Comparison of B-mode Ultrasonography and CT-Scan in Diagnosis of Children’s Maxillary Sinusitis
Background: Sinusitis is a common medical problem, especially in children. Diagnosis of sinusitis in children is usually based on clinical symptoms and clinicians usually tend to avoid X- ray study especially less than 6 years of age. Nowadays, the gold- standard for the diagnosis of sinusitis is CT scan but other modalities including plain X-ray and MRI are also useful. In the literature, there are few studies about the use of ultrasound for diagnosis of sinusitis as a safe, inexpensive and radiation-free method but most of these studies are limited to adults.
Objectives: Therefore this study has been designed to show the accuracy of ultrasound in diagnosis and follow up of sinusitis in the pediatric age group.
Patients and Methods: All children in the age range of 2-14 years who were clinically suspected for sinusitis and referred to Tabriz children’s hospital for CT scan were enrolled in this study and maxillary sinus sonography was performed for all of them before CT. Revonta method was used and sonography was done with Sonix-OP machine (by using linear- L14-5MHz and microconvex-C9-5/10MHz probes). Totally, 58 patients (116 maxillary sinuses) were evaluated over a 6 months period.
Results: Based on CT findings, patients were divided into four groups: 1) normal, 2) slight mucosal thickening, 3) considerable mucosal thickening (more than 50% of the surface), 4) fluid retention in association with mucosal thickening. According to the statistical analysis undertaken in this study, and extracted cut off point, accuracy of ultrasound in group 1 is about 90% with ultrasound quantitative criteria and about 82% with qualitative criteria. In group 3 and 4 the accuracy of ultrasound is above 90% by using qualitative criteria and 75% with quantitative criteria.

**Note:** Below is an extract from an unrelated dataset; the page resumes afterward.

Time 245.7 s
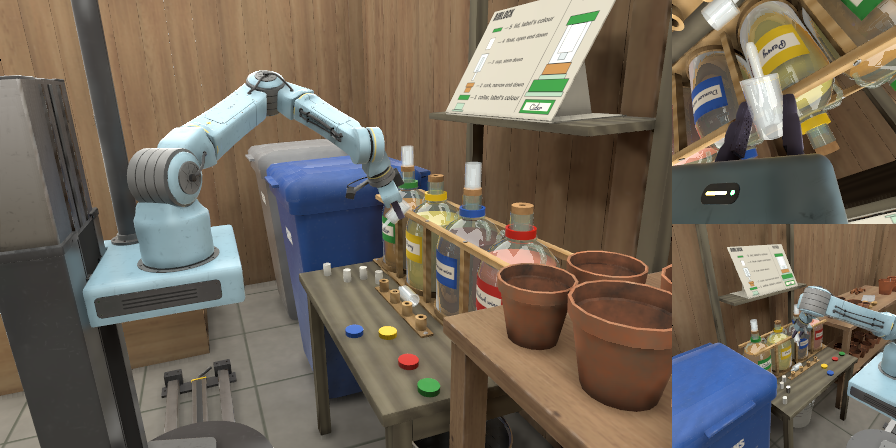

Conclusions: Ultrasound study of maxillary sinuses in children is easily achievable if operator has enough skills and experience. Since qualitative criteria are more operator dependent, quantitative study is more accurate and more practical. Using these results, the accuracy of ultrasonography in the diagnosis of maxillary sinusitis in children is considerably high and acceptable, therefore ultrasound can be used not only as a precise diagnostic tool for primary diagnosis of sinusitis but also it can be used as a safe, accurate, practical and repeatable tool for follow up and post treatment monitoring of these patients.